第77ターン エド主水のちょっとエッチな荒業
不慮の事故から身体の自由を失った高校生、日乃本純は格闘ゲームのプロを目指して立ち上がる。涙と感動の格ゲー根性物語。
「やった!スゲェぞ、クー子!」
純が思わず声を上げる!花崎もマーベェラスと後に続く。マスター夢原もグッと小さくガッツポーズ。
チャンリーの秘技「荒熊倒」でエド主水を転倒させたクー子。続け様に同じ技を繰り出す。打撃戦から投げ技中心の組立にシフトした格好だ。
荒熊倒を連発された河内が操る相撲レスラー、エド主水。その体力ゲージは半減し、初めてこの技を喰らったのか、プレイヤーの狼狽がキャラクターの動きから透けて見える。どうも挙動不審なのだ。
「ん〜もぉ〜面倒さいなぁ〜」
怠惰を絵に描いたようなフォルムの河内。まさにカウチポテト族のベテランといった風情だが、ジッサイ格ゲーが好きなのかどうかも分からない。
とにかく面倒だと言っては突っ張りを連発する、だらしないスタイルの河内。どうやら技を競うより、相手を一方的にブッ潰すことにだけ快楽を見出すタイプなのかも知れない。
「ちょっと新井!こっちが苦戦してるの?」
花崎蘭子が苛立ち始める。この闘いには自分の将来がかかっている、さえない兄から花崎の家督を奪うのだ。
眉間に怒りが溜まった蘭子の形相に、親衛隊長の新井は畏まってシドロモドロの弁明をする。
「今プレイしている河内は素質は申し分ないのですが、まだ経験値が、、」
「何よ、素人ってこと?!」
「いや、勿論オーディションを勝ち抜いたプレイヤーです、ハイ!」
口が裂けても参加者が五人だったとは言えない。名門校サンシャイン学院にも格ゲーヲタクはいるだろうと楽観的に人選に着手したが、募集期間の短さがたたって定員割れのオーディションとなっていたのだ。
「オイッ、ランラン!どうしちまったのだ、お前んとこの相撲取りは?」
純の嫌味にチッと舌打ちして、蘭子がディレクターチェアからメガホン片手に河内を叱責する。
「シッカリしなさい、お相撲取り!アンタも何か別の技をやってみなさいよ!」
「ん〜もぉ〜面倒さいなぁ〜」
と言うと、河内は当てずっぽうにL1を押すと、偶然にも最適なタイミングでクー子・チャンリーの投げ技と被った。
打撃系のチャンリーと組技系のエド主水。バトツーは投げ合いとなれば当然、エド主水が有利となる設計。
マズイ!夢原が思わず唸った刹那、なんとエド主水がチャンリーを捕らえるとサバ折りの格好で可憐な拳法美人を抱き、そして締め上げる。

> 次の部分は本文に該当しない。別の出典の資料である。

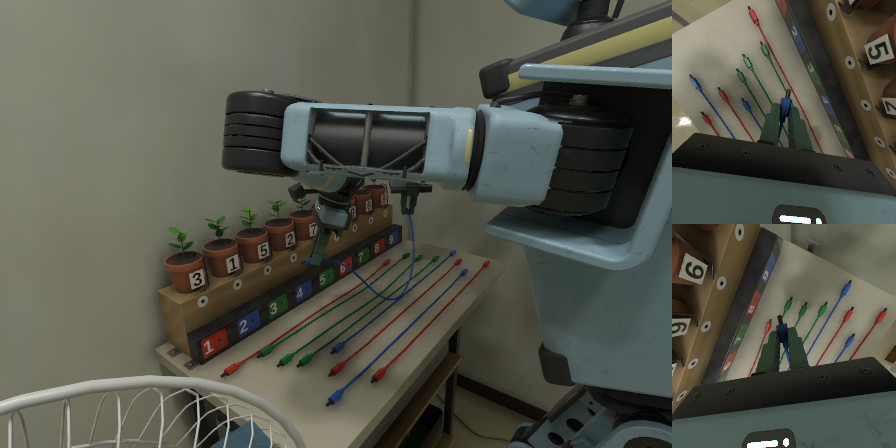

そのアクションがヘンタイ的ですっかり気に入ってしまった様子のカウチポテトの族長、河内。
「ムフ、コイツぁイイ〜」
つづく
人物紹介
・日乃本 純 ひのもと じゅん
本作の主人公。元は少林寺拳法に汗を流す高校二年生。事故で障がいを負い格ゲーでリハビリ中。バト2では日本人空手家リョウを使う。一人称は俺っち。
・クー子 くーこ
純の真ダチ。児童クラブ時代からの付き合い。ハイカラな東京言葉を使うが、実は関西出身。
・音々 ねね
純の姉。両親を早く亡くした純の母親代わり。苦学して一家を支える博識。何か秘密を抱えているようだ。
・花崎 誇 はなさき ほこる
医療法人花崎会の跡取り。純のライバルで格ゲー仲間。アメリカンな空手家ゲンを使う。一人称はミー。
・夢原 省吾 ゆめはら しょうご
伝説のプロゲーマー。落ちぶれ飲んだくれに。純と花崎の指導者としてゲーム界に復帰。音々とは因縁が、、
・花崎蘭子 はなさき らんこ
花崎の妹。兄を侮る高慢な女子高生。自分こそが花崎家の跡取りに相応しいと思っているようだ。一人称はアタクシ。
・蛭田恭介 ひるた きょうすけ
元蘭子の親衛隊長。今はニヒリストを気取り文学と格ゲーに耽る。一人称は小生。
・Drケーシー花崎 ドクターケーシーはなさき
医療法人花崎会の理事長にして、花崎兄妹の父。純に格ゲーによるリハビリを指導中。
・事務長 じむちょう
医療法人花崎会の事務方トップにして、花崎家の執事。
・ロードバトラー2
人気の格闘ゲーム。略称バトツー。リョウ、ゲン、ダル・シン、ハシミコフ、チャンリー、ゲイルなど多彩な格闘家が集う。某有名格闘ゲームとは無関係。